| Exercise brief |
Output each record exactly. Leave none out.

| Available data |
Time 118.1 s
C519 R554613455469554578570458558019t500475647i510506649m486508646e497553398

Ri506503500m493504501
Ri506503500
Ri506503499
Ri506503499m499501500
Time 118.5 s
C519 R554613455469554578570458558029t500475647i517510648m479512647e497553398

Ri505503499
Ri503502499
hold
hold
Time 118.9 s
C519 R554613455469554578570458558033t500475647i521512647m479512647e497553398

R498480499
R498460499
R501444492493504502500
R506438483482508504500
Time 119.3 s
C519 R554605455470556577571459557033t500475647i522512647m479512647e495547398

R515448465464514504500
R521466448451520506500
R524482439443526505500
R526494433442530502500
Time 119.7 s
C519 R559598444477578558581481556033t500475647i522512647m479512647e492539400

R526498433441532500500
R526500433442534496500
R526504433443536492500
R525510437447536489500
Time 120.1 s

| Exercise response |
Time 118.1 s
C519 R554613455469554578570458558019t500475647i510506649m486508646e497553398

Ri506503500m493504501
Ri506503500
Ri506503499
Ri506503499m499501500
Time 118.5 s
C519 R554613455469554578570458558029t500475647i517510648m479512647e497553398

Ri505503499
Ri503502499
hold
hold
Time 118.9 s
C519 R554613455469554578570458558033t500475647i521512647m479512647e497553398

R498480499
R498460499
R501444492493504502500
R506438483482508504500
Time 119.3 s
C519 R554605455470556577571459557033t500475647i522512647m479512647e495547398

R515448465464514504500
R521466448451520506500
R524482439443526505500
R526494433442530502500
Time 119.7 s
C519 R559598444477578558581481556033t500475647i522512647m479512647e492539400

R526498433441532500500
R526500433442534496500
R526504433443536492500
R525510437447536489500
Time 120.1 s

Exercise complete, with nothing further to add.